'Pretty damn open-minded', I thought. Then I pressed her with another question - What if I decided to marry a female?
Okay this one opened the floodgates.
And for the next five minutes I heard a mix of all this on repeat and shuffle:
"It's not normal/ don't hang out with these people / what have people been telling you/ it's not possible / they're weird people / 变态 / don't listen to this kind of nonsense / only men and women can marry each other / there can be nothing more than just friendship between 2 people of the same gender / what do you mean its genes / there's no way it can ever be my genes, my genes are perfectly fine"and so on and so forth.

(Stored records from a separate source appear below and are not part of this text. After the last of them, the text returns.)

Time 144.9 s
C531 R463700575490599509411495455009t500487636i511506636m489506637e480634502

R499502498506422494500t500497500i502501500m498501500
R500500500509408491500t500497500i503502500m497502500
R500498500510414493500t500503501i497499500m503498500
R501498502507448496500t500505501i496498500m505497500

It broke my heart a little to hear my grandma say all this so harshly.
Of course, the older generation wasn't exposed to all the liberated thoughts we have now, the openness of the LGBTQ community and the increasing acceptance of it. My uncle explained that anyone who even suspected they were gay would do whatever they could to suppress it or risk being exposed as an abnormal freak - I understand. Being ostracised by society and supposedly shaming the family isn't exactly on the top 10 things on most people's bucket lists. Think Mulan.
The whole time though, my grandma stressed the abnormality of being homosexual, and how normal our family is - in that we need to maintain this accepted-by-society-sort-of-normal. That truly made me wonder how many skeletons our family have kept in our closets in order to maintain the sort of normalcy we've achieved.
If only we knew, and if only she knew.